Vendors Attack BABA Stock
Alibaba and other Chinese stocks have been under increased regulatory scrutiny for the past few years. In addition to a strict regulatory environment, a slowing economy has been a problem for Chinese stocks.
Following an antimonopoly investigation, China’s regulators fined Alibaba $2.8 billion in April 2020. At the time, it appeared as though BABA stock was about to reverse its downward trend. But the stock got turned away at its 50-day moving average. Late in April, it attempted to rise above the 50-day line once more, but sellers drove the stock lower.
After Chinese regulators unveiled new draft antimonopoly rules for China’s online marketplaces, including JD.com and Alibaba, among others, BABA stock fell another 8% on Nov. 10.
Fundamental Analysis of the Alibaba Stock
Alibaba has a more successful track record of growth than most businesses.
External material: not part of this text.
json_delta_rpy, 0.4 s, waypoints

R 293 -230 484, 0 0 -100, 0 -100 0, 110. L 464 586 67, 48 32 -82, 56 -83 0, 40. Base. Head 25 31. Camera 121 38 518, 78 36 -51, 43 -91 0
Although earnings have decreased for four consecutive quarters and revenue growth has slowed, the company has experienced annualized earnings growth of 15% over the past five years.
Is BABA Stock A Buy Right Now?
Alibaba’s overhead supply problems remain a concern as the stock is still below its high of 125.84 in July. In late January, the price of Alibaba stock increased to 121.30 before declining.
On November 15, the BABA stock made a significant move above the 50-day line, ending its downtrend and sending a buy signal. However, the stock started to appear overbought after rising 19% during the week ending December 2.
During the week ending January 6, Alibaba stock again experienced a breakout on the same day that the Nasdaq composite and S&P 500 marked follow-through days.
If Alibaba stock can rise above its 10-week moving average, which is currently just above 103, it won’t be far from an alternative entry (see weekly chart).